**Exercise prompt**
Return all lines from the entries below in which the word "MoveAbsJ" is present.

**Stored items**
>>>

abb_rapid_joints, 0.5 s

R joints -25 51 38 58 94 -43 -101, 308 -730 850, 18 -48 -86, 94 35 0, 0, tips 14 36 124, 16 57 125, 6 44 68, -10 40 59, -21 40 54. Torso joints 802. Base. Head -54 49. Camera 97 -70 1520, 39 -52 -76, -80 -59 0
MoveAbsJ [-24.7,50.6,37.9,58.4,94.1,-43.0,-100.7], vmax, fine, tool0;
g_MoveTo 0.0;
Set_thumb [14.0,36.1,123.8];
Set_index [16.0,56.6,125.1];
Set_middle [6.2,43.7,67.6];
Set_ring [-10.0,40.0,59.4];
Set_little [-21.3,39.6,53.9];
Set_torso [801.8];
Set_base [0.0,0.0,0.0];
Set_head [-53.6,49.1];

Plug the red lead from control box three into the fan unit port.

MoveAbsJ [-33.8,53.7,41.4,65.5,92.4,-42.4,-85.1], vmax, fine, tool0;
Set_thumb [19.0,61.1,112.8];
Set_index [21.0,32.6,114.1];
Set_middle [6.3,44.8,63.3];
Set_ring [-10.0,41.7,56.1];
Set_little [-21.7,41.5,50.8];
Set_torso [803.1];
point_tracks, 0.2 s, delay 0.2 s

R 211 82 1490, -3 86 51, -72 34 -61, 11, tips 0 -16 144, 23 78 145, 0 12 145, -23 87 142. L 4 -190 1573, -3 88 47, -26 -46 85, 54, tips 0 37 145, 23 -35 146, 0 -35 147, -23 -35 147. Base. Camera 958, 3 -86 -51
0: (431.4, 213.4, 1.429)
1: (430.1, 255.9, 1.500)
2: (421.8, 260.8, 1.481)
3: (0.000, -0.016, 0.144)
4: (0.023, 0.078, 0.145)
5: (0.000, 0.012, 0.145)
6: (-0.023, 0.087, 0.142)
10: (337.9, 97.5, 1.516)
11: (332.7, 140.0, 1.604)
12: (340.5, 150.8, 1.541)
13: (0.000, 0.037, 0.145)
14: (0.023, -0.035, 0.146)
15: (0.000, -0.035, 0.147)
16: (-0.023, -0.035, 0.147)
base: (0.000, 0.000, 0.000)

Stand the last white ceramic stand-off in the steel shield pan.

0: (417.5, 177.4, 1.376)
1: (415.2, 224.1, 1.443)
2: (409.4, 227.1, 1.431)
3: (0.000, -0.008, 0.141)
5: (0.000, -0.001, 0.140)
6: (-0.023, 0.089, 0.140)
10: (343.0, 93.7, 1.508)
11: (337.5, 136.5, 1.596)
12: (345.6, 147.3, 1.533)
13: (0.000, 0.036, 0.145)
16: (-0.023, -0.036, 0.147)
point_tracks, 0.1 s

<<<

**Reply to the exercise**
MoveAbsJ [-24.7,50.6,37.9,58.4,94.1,-43.0,-100.7], vmax, fine, tool0;
MoveAbsJ [-33.8,53.7,41.4,65.5,92.4,-42.4,-85.1], vmax, fine, tool0;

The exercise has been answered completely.